Margaret and HA Rey were German Jews born near the end of the 19th century. After meeting as teenagers, they both moved to Brazil in the late 1920’s to escape the rise of Nazism. They got married and moved to Paris in 1935, thinking they were safe from the Nazi threat. H.A. Rey built a small career as an illustrator, and was working closely with his beloved Margaret on their own book when the unthinkable happened, and Nazis took Paris. Margaret and HA Rey fled France on bicycles they made themselves carrying only backpacks, with barely one change of clothes, some cash, a few heirlooms and jewelry to sell, and, among these prized, meager possessions – a manuscript for the book they wrote together… 1
“Curious George“
We read a lot of Curious George in our house, and it’s one of the few historic children’s books where the old ones are still just as beloved as the new adaptations.2 The Curious George books are funny, formulaic, silly, simple, and make my children smile and laugh and giggle “Silly Monkey!” in a way that makes me enormously grateful to two faithful people on bicycles who decided this story was worth saving. But since I learned about George’s history, I find myself wondering about the Reys, and the world they lived in, and about the choice to, in the midst of it, write a story about a curious little monkey. I found myself wondering about the people who decided, in the midst of the greatest horror to ever happen to their people, to save a little story about a curious monkey.
There is something breath-taking about joy in the face of oppression. About curiosity, openness to the world and what it might have to offer you when those around you can only warn you about it. I’ve written about curiosity before, but I think it, like a lot of innovative and creative concepts, gets treated as something you can do when you have time or energy, as emerging from privilege. While curiosity can thrive anywhere, one of its most powerful uses is as a potential response to scarcity.
Creativity, abundance, and wonder aren’t saved for when everything is figured out, and can actually be the path out of the narrowest hallways. In the original Curious George book (the one carried on a bicycle out of France), George almost drowns, is thrown into jail, and gets whisked into the sky by rogue balloons in the course of a single day! Although his curiosity is often what gets him into trouble, it’s also what always gets him out of it. George can see paths others can’t see, options no one else would notice, and push buttons and pull levers and always finds his way out.
I imagine what George would do in our churches – pulling out all the organ stops, tasting all the communion elements, going for a swim in the baptismal font. Shining flashlights through the stained glass, trying on the robes, and then deciding if there was music and food then all this must be a party.
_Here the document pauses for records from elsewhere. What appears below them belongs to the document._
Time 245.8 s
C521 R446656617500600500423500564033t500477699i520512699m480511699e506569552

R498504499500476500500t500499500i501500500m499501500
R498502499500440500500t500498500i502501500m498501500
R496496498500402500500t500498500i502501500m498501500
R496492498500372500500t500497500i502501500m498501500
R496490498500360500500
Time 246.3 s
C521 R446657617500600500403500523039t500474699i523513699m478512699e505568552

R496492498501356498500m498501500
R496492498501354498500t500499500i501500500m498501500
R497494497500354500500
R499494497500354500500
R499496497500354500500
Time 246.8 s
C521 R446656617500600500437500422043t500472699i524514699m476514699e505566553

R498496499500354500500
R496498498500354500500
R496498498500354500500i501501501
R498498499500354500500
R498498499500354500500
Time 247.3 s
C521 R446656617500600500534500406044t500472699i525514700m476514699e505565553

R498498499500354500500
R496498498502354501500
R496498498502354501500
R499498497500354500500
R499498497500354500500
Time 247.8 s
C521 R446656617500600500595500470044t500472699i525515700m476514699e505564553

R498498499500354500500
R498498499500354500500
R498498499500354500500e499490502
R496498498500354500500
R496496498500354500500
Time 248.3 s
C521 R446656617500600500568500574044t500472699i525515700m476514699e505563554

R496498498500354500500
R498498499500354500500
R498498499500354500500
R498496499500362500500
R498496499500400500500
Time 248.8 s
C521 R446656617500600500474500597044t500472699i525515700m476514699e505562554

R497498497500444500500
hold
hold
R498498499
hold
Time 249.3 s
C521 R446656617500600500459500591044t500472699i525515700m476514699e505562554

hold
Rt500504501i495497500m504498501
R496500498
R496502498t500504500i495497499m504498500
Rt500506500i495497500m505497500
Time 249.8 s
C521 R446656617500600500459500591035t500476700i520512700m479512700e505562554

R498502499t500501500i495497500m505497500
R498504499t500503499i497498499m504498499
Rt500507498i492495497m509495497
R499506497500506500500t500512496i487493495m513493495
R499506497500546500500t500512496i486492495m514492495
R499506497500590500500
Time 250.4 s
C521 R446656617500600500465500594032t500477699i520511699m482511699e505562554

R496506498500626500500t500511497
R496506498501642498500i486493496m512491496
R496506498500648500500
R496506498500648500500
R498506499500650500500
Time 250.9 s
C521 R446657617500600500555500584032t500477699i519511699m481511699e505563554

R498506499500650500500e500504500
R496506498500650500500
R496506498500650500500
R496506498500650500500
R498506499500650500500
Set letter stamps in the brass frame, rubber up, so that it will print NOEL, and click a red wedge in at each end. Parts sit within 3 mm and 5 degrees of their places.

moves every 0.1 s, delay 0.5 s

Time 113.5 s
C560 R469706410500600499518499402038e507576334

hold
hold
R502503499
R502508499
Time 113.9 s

I imagine him gathering the people from the preschool and the AA meeting and the prayer circle (because that’s who’s around) and getting someone to play a song on the organ while the kids shared the bread and juice with all the grown-ups. I imagine hymnals turned to coloring books, and a pastor running in to stop it all, until he sees everyone playing and singing together, and decides that “George sure had caused a lot of trouble, but he was a good little monkey after all.”3
I imagine what a little curiosity could do for us, what a little poking and prodding and experimenting could offer. It’s easy for us to get stuck in a narrative of decline, that we have to protect what we’re going to have because we’re going to lose it. But people fleeing the Nazis on homemade bicycles thought curiosity was worth celebrating, so who are we to think that our times are too bleak for it? Keeping things the same will certainly not save us.
Maybe curiosity will get us into trouble, but maybe, like George, it will get us out of trouble too.
- Here’s the full story ↩︎
- I don’t know if you’ve read any of the original Thomas the Tank Engine, but yikes. ↩︎
- Curious George and the Puppies (basically every Curious George book has some variation of this sentence. ↩︎



Thanks, Kat, for sharing this little known piece of history and the value if curiosity in our work! I dont work in a church any longer but how much fun it would be to lead off a staff retreat with this story and conversation about it.